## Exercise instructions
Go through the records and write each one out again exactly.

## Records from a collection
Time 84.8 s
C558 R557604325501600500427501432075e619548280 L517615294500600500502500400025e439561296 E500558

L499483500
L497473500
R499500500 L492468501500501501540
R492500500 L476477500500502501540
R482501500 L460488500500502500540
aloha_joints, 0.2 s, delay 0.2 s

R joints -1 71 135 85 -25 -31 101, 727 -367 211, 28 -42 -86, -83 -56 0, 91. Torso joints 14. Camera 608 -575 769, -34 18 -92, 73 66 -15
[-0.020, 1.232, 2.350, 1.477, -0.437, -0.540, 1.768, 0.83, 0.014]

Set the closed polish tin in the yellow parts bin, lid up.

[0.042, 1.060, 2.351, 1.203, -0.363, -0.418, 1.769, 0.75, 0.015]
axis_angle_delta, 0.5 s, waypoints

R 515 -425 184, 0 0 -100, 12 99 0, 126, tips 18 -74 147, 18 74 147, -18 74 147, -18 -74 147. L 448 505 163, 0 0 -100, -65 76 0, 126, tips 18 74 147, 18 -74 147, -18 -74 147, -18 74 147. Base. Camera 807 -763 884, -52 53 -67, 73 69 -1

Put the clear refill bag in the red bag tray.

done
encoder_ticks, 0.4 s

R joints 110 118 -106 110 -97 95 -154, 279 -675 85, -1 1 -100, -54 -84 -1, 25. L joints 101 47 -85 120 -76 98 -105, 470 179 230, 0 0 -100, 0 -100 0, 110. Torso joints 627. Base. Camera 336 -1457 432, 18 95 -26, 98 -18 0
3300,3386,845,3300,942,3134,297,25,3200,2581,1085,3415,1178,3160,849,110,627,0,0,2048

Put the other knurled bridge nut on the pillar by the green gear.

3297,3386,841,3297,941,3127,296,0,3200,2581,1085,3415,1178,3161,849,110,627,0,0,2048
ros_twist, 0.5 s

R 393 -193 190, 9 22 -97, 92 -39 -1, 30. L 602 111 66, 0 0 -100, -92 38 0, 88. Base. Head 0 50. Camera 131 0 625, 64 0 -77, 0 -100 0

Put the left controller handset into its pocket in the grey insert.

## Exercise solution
Time 84.8 s
C558 R557604325501600500427501432075e619548280 L517615294500600500502500400025e439561296 E500558

L499483500
L497473500
R499500500 L492468501500501501540
R492500500 L476477500500502501540
R482501500 L460488500500502500540
aloha_joints, 0.2 s, delay 0.2 s

R joints -1 71 135 85 -25 -31 101, 727 -367 211, 28 -42 -86, -83 -56 0, 91. Torso joints 14. Camera 608 -575 769, -34 18 -92, 73 66 -15
[-0.020, 1.232, 2.350, 1.477, -0.437, -0.540, 1.768, 0.83, 0.014]

Set the closed polish tin in the yellow parts bin, lid up.

[0.042, 1.060, 2.351, 1.203, -0.363, -0.418, 1.769, 0.75, 0.015]
axis_angle_delta, 0.5 s, waypoints

R 515 -425 184, 0 0 -100, 12 99 0, 126, tips 18 -74 147, 18 74 147, -18 74 147, -18 -74 147. L 448 505 163, 0 0 -100, -65 76 0, 126, tips 18 74 147, 18 -74 147, -18 -74 147, -18 74 147. Base. Camera 807 -763 884, -52 53 -67, 73 69 -1

Put the clear refill bag in the red bag tray.

done
encoder_ticks, 0.4 s

R joints 110 118 -106 110 -97 95 -154, 279 -675 85, -1 1 -100, -54 -84 -1, 25. L joints 101 47 -85 120 -76 98 -105, 470 179 230, 0 0 -100, 0 -100 0, 110. Torso joints 627. Base. Camera 336 -1457 432, 18 95 -26, 98 -18 0
3300,3386,845,3300,942,3134,297,25,3200,2581,1085,3415,1178,3160,849,110,627,0,0,2048

Put the other knurled bridge nut on the pillar by the green gear.

3297,3386,841,3297,941,3127,296,0,3200,2581,1085,3415,1178,3161,849,110,627,0,0,2048
ros_twist, 0.5 s

R 393 -193 190, 9 22 -97, 92 -39 -1, 30. L 602 111 66, 0 0 -100, -92 38 0, 88. Base. Head 0 50. Camera 131 0 625, 64 0 -77, 0 -100 0

Put the left controller handset into its pocket in the grey insert.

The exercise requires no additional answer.